The authors evaluate the impact of different reward metrics on factual recall accuracy in reinforcement learning experiments across three language models. Results show that using an LLM-based judge for reward assignment yields significant improvements over both the pre-RL baseline and an exact-match reward metric, with the highest gains observed on the Qwen model. The findings indicate that the choice of reward function critically influences the effectiveness of RL in enhancing factual recall. LLM-based reward assignment leads to substantial accuracy improvements over both pre-RL and exact-match reward settings. The Qwen model achieves the highest accuracy under LLM-judge reward, demonstrating model-specific variations in RL effectiveness. Exact-match rewards result in minimal gains compared to LLM-based rewards, highlighting the importance of semantic evaluation in RL training.
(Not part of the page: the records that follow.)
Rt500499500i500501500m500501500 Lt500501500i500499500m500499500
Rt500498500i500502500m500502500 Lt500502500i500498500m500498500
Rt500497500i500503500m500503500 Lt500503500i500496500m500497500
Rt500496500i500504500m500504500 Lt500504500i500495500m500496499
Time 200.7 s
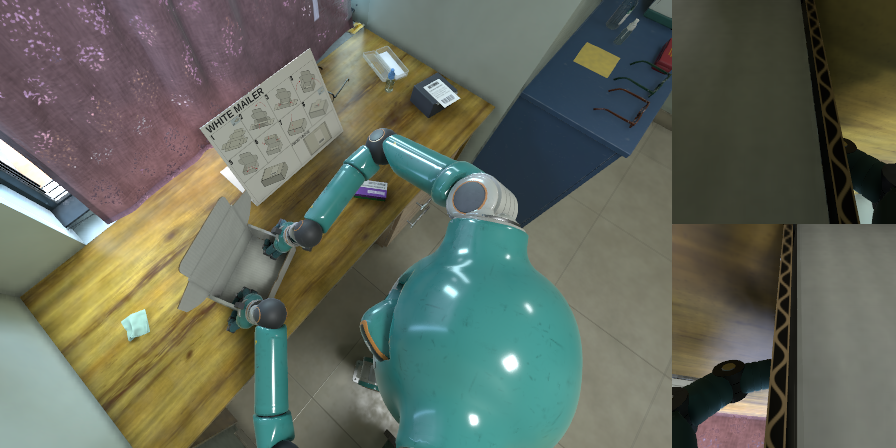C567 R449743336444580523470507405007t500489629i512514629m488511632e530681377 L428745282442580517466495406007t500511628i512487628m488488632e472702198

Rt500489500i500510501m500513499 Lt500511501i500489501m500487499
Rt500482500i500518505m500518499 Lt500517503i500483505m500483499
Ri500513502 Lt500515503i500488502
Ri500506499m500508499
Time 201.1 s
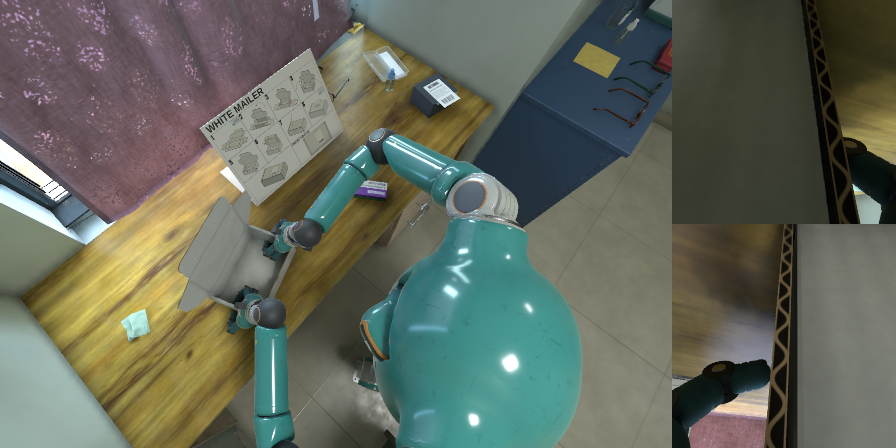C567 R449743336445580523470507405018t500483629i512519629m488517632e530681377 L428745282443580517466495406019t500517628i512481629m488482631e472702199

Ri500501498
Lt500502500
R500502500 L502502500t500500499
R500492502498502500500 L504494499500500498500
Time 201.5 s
The authors evaluate reinforcement learning against multiple training and inference-time baselines across diverse large language models and datasets to assess its impact on factual recall. The first set of experiments validates that reinforcement learning consistently outperforms alternative approaches by redistributing probability mass to retrieve previously inaccessible latent knowledge rather than introducing new facts. The second experiment validates that semantic reward assignment using an LLM-based judge significantly enhances training effectiveness compared to rigid exact-match criteria. Overall, these findings establish reinforcement learning as a robust and generalizable method for amplifying factual recall across varying model architectures and decoding strategies.